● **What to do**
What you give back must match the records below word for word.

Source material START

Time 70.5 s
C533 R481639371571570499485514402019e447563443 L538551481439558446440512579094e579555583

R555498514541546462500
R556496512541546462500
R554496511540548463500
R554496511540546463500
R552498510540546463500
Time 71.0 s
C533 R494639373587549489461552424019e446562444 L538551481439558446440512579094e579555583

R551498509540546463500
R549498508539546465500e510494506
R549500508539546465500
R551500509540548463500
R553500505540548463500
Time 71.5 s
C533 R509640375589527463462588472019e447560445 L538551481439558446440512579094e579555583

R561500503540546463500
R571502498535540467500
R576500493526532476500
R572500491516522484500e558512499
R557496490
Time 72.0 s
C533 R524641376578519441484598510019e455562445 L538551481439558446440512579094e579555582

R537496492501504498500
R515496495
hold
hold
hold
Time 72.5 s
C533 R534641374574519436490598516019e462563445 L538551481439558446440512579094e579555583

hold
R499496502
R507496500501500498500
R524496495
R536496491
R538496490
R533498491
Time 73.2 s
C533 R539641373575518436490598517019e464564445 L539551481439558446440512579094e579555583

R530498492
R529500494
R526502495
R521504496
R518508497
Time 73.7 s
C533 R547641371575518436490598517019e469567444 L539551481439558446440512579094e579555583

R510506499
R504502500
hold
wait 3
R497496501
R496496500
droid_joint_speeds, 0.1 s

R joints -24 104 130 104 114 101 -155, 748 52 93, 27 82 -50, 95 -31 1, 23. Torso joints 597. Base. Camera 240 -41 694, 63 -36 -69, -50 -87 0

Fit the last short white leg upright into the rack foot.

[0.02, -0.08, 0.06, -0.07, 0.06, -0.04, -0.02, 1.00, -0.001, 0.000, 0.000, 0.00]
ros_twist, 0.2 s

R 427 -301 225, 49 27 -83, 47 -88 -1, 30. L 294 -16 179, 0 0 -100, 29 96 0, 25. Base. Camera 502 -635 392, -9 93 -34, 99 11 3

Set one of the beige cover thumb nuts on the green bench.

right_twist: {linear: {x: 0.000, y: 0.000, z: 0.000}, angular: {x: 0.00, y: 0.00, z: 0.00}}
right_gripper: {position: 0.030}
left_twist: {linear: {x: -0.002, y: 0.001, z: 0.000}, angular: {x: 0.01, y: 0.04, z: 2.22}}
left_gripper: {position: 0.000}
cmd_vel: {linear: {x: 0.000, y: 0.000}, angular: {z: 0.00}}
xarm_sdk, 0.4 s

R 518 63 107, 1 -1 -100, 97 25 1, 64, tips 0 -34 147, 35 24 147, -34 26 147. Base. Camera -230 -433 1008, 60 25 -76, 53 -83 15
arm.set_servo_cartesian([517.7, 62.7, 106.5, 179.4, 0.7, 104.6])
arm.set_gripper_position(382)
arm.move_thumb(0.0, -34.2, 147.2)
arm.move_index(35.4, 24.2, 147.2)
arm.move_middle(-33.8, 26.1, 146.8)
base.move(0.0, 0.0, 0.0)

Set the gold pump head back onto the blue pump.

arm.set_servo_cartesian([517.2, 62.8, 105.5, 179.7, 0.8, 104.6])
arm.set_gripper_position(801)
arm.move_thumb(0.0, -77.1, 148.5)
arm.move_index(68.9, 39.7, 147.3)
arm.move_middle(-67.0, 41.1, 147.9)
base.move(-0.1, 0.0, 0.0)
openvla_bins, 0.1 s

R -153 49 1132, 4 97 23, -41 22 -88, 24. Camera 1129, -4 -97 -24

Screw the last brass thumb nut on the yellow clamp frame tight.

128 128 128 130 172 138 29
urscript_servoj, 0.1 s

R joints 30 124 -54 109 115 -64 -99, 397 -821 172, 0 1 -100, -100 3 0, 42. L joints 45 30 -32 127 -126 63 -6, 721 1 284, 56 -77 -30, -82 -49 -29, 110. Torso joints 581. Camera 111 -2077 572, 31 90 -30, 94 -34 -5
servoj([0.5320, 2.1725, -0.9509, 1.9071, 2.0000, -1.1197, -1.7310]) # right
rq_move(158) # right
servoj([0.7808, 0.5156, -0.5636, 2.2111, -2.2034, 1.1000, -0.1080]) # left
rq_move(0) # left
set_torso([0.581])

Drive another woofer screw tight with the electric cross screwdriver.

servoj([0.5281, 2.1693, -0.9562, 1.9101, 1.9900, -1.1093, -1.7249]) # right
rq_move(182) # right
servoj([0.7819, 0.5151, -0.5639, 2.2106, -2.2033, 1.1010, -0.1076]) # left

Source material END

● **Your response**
Time 70.5 s
C533 R481639371571570499485514402019e447563443 L538551481439558446440512579094e579555583

R555498514541546462500
R556496512541546462500
R554496511540548463500
R554496511540546463500
R552498510540546463500
Time 71.0 s
C533 R494639373587549489461552424019e446562444 L538551481439558446440512579094e579555583

R551498509540546463500
R549498508539546465500e510494506
R549500508539546465500
R551500509540548463500
R553500505540548463500
Time 71.5 s
C533 R509640375589527463462588472019e447560445 L538551481439558446440512579094e579555583

R561500503540546463500
R571502498535540467500
R576500493526532476500
R572500491516522484500e558512499
R557496490
Time 72.0 s
C533 R524641376578519441484598510019e455562445 L538551481439558446440512579094e579555582

R537496492501504498500
R515496495
hold
hold
hold
Time 72.5 s
C533 R534641374574519436490598516019e462563445 L538551481439558446440512579094e579555583

hold
R499496502
R507496500501500498500
R524496495
R536496491
R538496490
R533498491
Time 73.2 s
C533 R539641373575518436490598517019e464564445 L539551481439558446440512579094e579555583

R530498492
R529500494
R526502495
R521504496
R518508497
Time 73.7 s
C533 R547641371575518436490598517019e469567444 L539551481439558446440512579094e579555583

R510506499
R504502500
hold
wait 3
R497496501
R496496500
droid_joint_speeds, 0.1 s

R joints -24 104 130 104 114 101 -155, 748 52 93, 27 82 -50, 95 -31 1, 23. Torso joints 597. Base. Camera 240 -41 694, 63 -36 -69, -50 -87 0

Fit the last short white leg upright into the rack foot.

[0.02, -0.08, 0.06, -0.07, 0.06, -0.04, -0.02, 1.00, -0.001, 0.000, 0.000, 0.00]
ros_twist, 0.2 s

R 427 -301 225, 49 27 -83, 47 -88 -1, 30. L 294 -16 179, 0 0 -100, 29 96 0, 25. Base. Camera 502 -635 392, -9 93 -34, 99 11 3

Set one of the beige cover thumb nuts on the green bench.

right_twist: {linear: {x: 0.000, y: 0.000, z: 0.000}, angular: {x: 0.00, y: 0.00, z: 0.00}}
right_gripper: {position: 0.030}
left_twist: {linear: {x: -0.002, y: 0.001, z: 0.000}, angular: {x: 0.01, y: 0.04, z: 2.22}}
left_gripper: {position: 0.000}
cmd_vel: {linear: {x: 0.000, y: 0.000}, angular: {z: 0.00}}
xarm_sdk, 0.4 s

R 518 63 107, 1 -1 -100, 97 25 1, 64, tips 0 -34 147, 35 24 147, -34 26 147. Base. Camera -230 -433 1008, 60 25 -76, 53 -83 15
arm.set_servo_cartesian([517.7, 62.7, 106.5, 179.4, 0.7, 104.6])
arm.set_gripper_position(382)
arm.move_thumb(0.0, -34.2, 147.2)
arm.move_index(35.4, 24.2, 147.2)
arm.move_middle(-33.8, 26.1, 146.8)
base.move(0.0, 0.0, 0.0)

Set the gold pump head back onto the blue pump.

arm.set_servo_cartesian([517.2, 62.8, 105.5, 179.7, 0.8, 104.6])
arm.set_gripper_position(801)
arm.move_thumb(0.0, -77.1, 148.5)
arm.move_index(68.9, 39.7, 147.3)
arm.move_middle(-67.0, 41.1, 147.9)
base.move(-0.1, 0.0, 0.0)
openvla_bins, 0.1 s

R -153 49 1132, 4 97 23, -41 22 -88, 24. Camera 1129, -4 -97 -24

Screw the last brass thumb nut on the yellow clamp frame tight.

128 128 128 130 172 138 29
urscript_servoj, 0.1 s

R joints 30 124 -54 109 115 -64 -99, 397 -821 172, 0 1 -100, -100 3 0, 42. L joints 45 30 -32 127 -126 63 -6, 721 1 284, 56 -77 -30, -82 -49 -29, 110. Torso joints 581. Camera 111 -2077 572, 31 90 -30, 94 -34 -5
servoj([0.5320, 2.1725, -0.9509, 1.9071, 2.0000, -1.1197, -1.7310]) # right
rq_move(158) # right
servoj([0.7808, 0.5156, -0.5636, 2.2111, -2.2034, 1.1000, -0.1080]) # left
rq_move(0) # left
set_torso([0.581])

Drive another woofer screw tight with the electric cross screwdriver.

servoj([0.5281, 2.1693, -0.9562, 1.9101, 1.9900, -1.1093, -1.7249]) # right
rq_move(182) # right
servoj([0.7819, 0.5151, -0.5639, 2.2106, -2.2033, 1.1010, -0.1076]) # left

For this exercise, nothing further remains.